What you are saying would require that the EU could create laws that were above the Supreme Court in the US for example. It simply isn't true.
> I feel this is because so many try to make GDPR seem too hard and breaking everything (likely people with something to lose).
Or people who wish to extend the reach of GDPR so that others outside of the EU are protected too.
> What you are saying would require that the EU could create laws that were above the Supreme Court in the US for example
This is not true for multiple reasons. Check out https://en.wikipedia.org/wiki/PROTECT_Act_of_2003 specifically "Authorizes fines and/or imprisonment for up to 30 years for U.S. citizens or residents who engage in illicit sexual conduct abroad". The EU could punish US companies that have offices in the EU or income from the EU. Alternatively it could sanction them.
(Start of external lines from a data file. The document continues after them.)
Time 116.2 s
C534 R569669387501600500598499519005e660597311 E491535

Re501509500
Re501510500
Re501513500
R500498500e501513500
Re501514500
Let me rephrase: If the data is in the EU it is covered by GDPR no matter where the person that creates the data is at (yes in the US too) but the person isn't covered by the GDPR, the data (that is in the EU) is covered. It is not the same thing. What most people seem to think is the EU overreaching and "making laws that reach outsides its borders" is in cases where a foreign company (like Facebook) gets regulated by GDPR even though the company is outside the EU. This is because the data is in the EU and of course data in the EU isn't under US or any other entities law but EU (and member states). If you transfer data outside the EU you either do so illegally or have to follow the rules of the GDPR. It still doesn't reach outside the EU borders. Of course if you do something criminally the EU might judge you no matter where you are at just like the US with PROTECT Act of 2003 but that is another matter.
Hmm. I actually said that because that's what the GDPR training that I was forced to undertake by my employer taught me. That being said, reading the reguglation now shows me that was a misunderstanding.
That being said it wouldn't require the EU to create laws which have jurisdiction above the US supreme court - if a company has any activity within Europe the European courts can act. There are other examples - for example UK libel law allows people under certain circumstances to sue for libel in the UK even if both parties are not UK citizens and the libel itself occurred outside the UK. Another example is the US CFTC which claims jurisdiction over all swaps transactions even if both parties are non-US and the swap itself happened outside the US.
What you are describing in the case of the GDPR would be like a US company - Facebook for example - being regulated by the GDPR. But while Facebook is in the US the data someone in the EU is creating is inside the EU, so it doesn't really matter if Facebook is targeting EU citizens or not since the data is not (at first at least) in the US and transferring it there is illegal if it doesn't follow the GDPR. That being said I'm aware that there are situations where a country will punish something happening elsewhere but it still isn't reaching outside its borders. If the EU want to punish Mark Zuckerberg it cannot touch him or his assets unless they are inside the EU without the cooperation of the local court or government. That was the reason Privacy Shield got overturned.
It isn't, but I'm guessing their argument is that the website owner should get consent before loading their code. Of course in practice basically no one does that and they seem to be banking on that fact.